The story was acupuncture. A major study had been published showing that acupuncture is more effective for back pain than conventional medical treatment, and as I sometimes write about complementary medicine and research methodology I was invited to discuss the study on BBC Radio 4, where nobody can tell that I look about 14.
The very interesting paper (Archives of Internal Medicine 2007;167:1892-8) had three arms. Results from the "sham" and "real" acupuncture arms were indistinguishable—make of that what you will—but both outperformed conventional medical treatment. The patients in the study, I should mention, were people who had already been failed by conventional medical treatment for an average of eight years.
If you're a doctor, you can probably imagine what I said. The important background information missing from the news reports didn't concern the study's methodological details or anything to do with acupuncture: what was missing was a wider understanding of back pain. Back pain isn't like tuberculosis or a fracture; it's one of the leading causes of sick leave and misery, but the simple fact that no clear cause is found itself exacerbates distress and causes conflict.
And just as many of the big risk factors for a niggle turning into chronic, longstanding back pain are personal, psychological, and social—things such as working conditions, depression, job dissatisfaction, unavailability of light duty on return to work, and so on—so are many of the interventions.
Anti-inflammatory drugs are undeniably better than placebo, at the cost of possible side effects, but if you were going to look at the evidence beyond pills, then resting in bed is actively harmful (specific exercises can be too), and trial data show that simple educational interventions such as giving advice to "stay active" can speed recovery, reduce chronic disability, and reduce time off work. In fact, in Australia they even put money into that notion, and a simple public information campaign ("Back pain: don't take it lying down") was shown to reduce back pain significantly in the whole target population (Medical Journal of Australia 2001;175:456-7).

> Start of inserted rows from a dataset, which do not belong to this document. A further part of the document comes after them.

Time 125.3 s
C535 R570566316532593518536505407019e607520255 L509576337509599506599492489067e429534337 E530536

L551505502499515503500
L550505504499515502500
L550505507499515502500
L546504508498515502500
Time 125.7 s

I talked about this kind of stuff, although I suspect that the Radio 4 people may have been hoping for some old duffer to say that acupuncture is "poppycock." The acupuncture study raised important issues, I agreed. It's very important to think about whether and when doctors should go beyond merely prescribing pills, and we often do. But if we accept, in the case of back pain, that acupuncture may in part be a surrogate psychosocial intervention or theatrical placebo, then it's a pretty expensive one. Maybe we could consider pushing for other options, less expensive and less fashionable, such as brief education interventions, public health information programmes, perhaps cognitive behavioural therapy, and so on.

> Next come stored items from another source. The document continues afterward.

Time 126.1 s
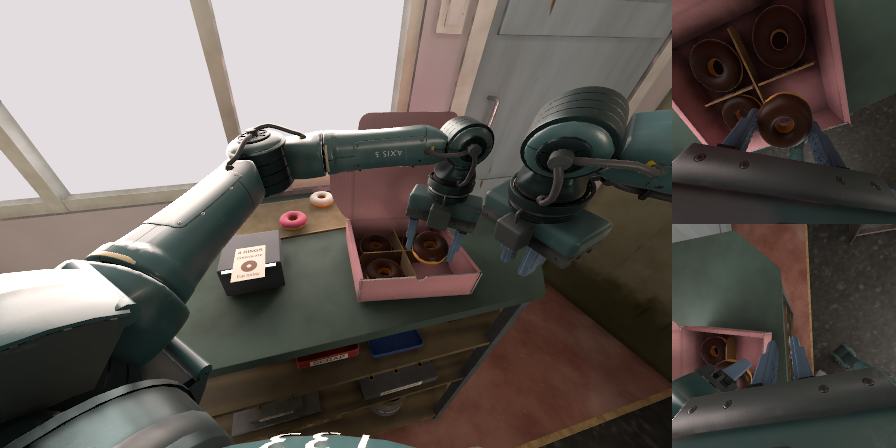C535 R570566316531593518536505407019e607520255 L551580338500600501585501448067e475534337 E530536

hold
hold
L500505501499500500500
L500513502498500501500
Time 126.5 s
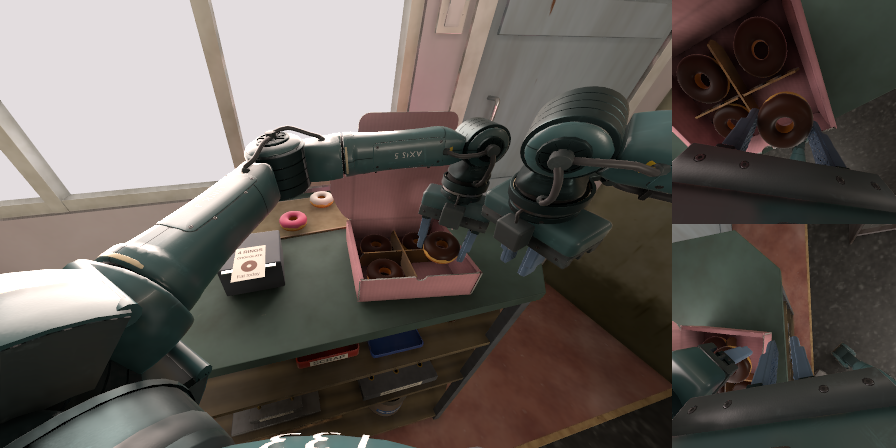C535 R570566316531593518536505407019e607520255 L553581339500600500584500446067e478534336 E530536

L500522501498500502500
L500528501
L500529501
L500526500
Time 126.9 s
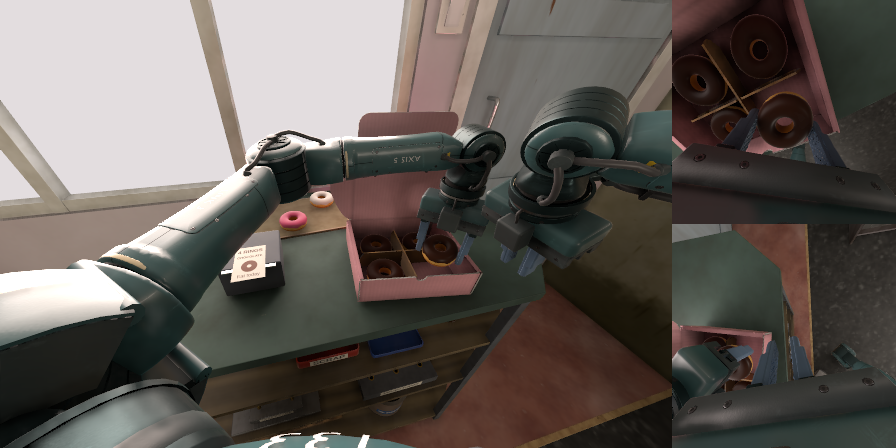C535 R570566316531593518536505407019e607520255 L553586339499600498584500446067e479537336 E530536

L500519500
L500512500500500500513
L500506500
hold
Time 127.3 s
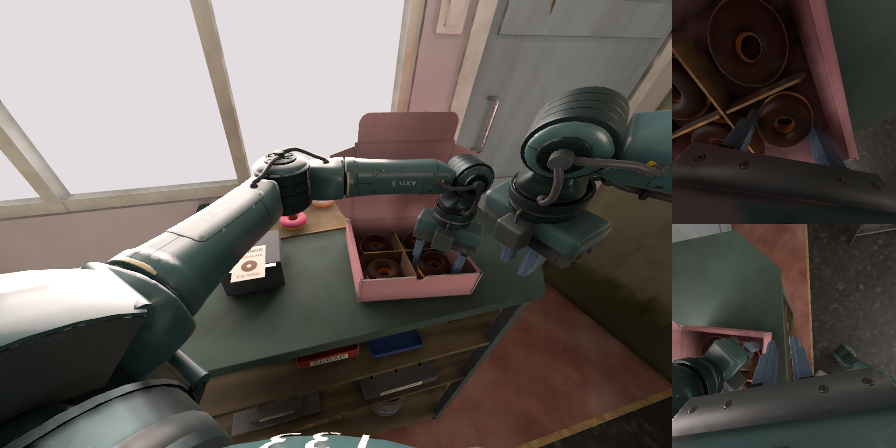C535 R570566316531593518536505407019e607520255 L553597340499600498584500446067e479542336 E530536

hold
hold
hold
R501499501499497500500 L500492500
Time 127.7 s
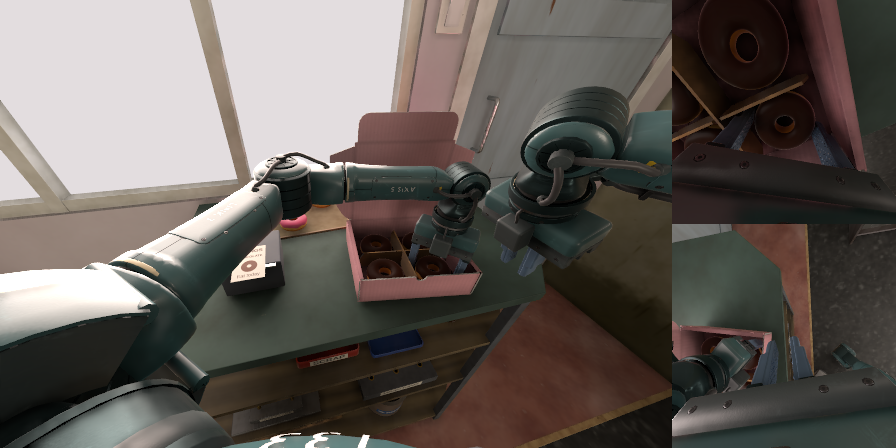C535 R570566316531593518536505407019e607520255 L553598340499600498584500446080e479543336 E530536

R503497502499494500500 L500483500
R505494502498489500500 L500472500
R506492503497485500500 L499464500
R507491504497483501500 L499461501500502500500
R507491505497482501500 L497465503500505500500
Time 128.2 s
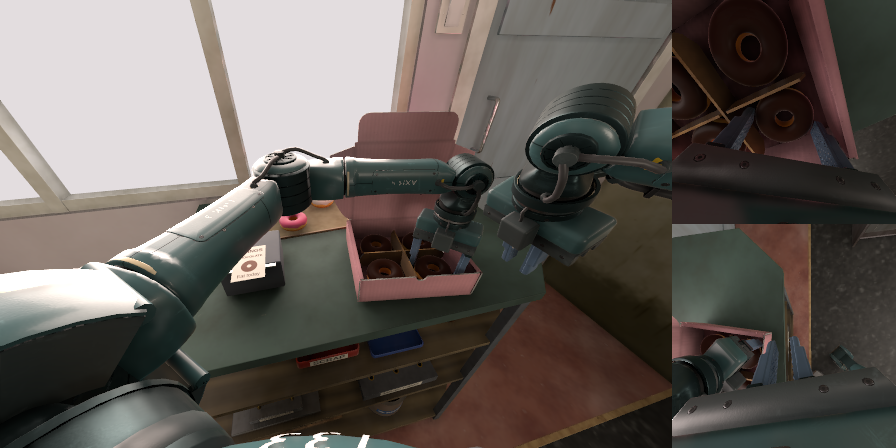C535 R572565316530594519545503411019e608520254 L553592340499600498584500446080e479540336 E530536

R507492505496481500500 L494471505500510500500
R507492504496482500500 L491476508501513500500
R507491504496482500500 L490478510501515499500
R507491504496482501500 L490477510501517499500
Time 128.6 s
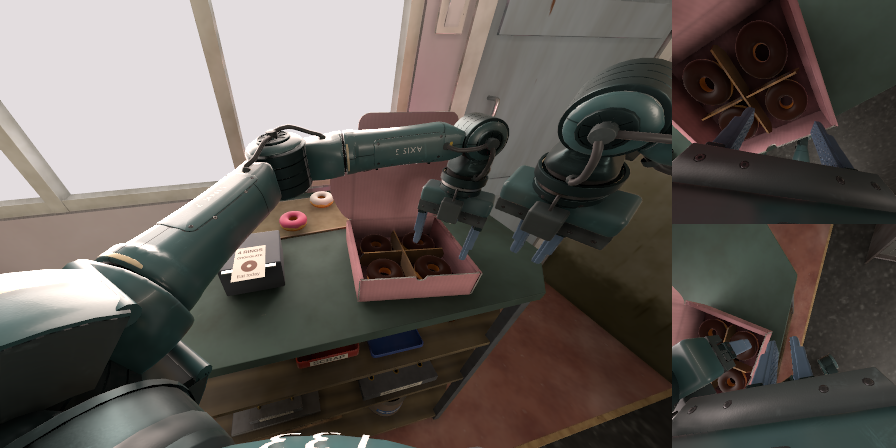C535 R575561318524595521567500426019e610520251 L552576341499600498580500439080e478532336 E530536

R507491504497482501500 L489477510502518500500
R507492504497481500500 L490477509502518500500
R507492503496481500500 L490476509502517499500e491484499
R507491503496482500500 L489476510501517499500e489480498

This all felt pretty sensible. Much of it was lifted from a bog standard review on back pain in the BMJ (2006;332:1430-4 doi: 10.1136/bmj.332.7555.1430). Working doctors are accustomed to thinking beyond the prescription pad, after all, and it's a peculiar side effect of the branding of alternative therapists that medicine is portrayed in mainstream media as crudely biomechanical.
So I was a bit surprised three days later to hear this read out, in a very angry voice, in the letters slot of BBC Radio 4's afternoon news programme PM, to a million people: "I would take issue with your speaker Ben Goldacre, who, if I recall correctly, said that 90% of back problems are psychosomatic disorders. What planet is he on? Whilst I would agree that there are a lot of schmucks out there that want to sit around and skive off work every day (and thereby make the problem even worse) . . . never tell me my backache of 20 years is imaginary. OKAY?"
Now I'm quite prepared to accept that I may not have expressed myself very clearly—obviously I don't think back pain is "psychosomatic," and I accuse nobody of malingering—but something more interesting is happening here. The finer distinctions between concepts that doctors use to describe the multiple interactions between a person, their illness, and society have little purchase in the crudely dualistic world of popular culture, and sometimes it can seem that there is a hypersensitivity to anyone even mentioning psychosocial risk factors or interventions.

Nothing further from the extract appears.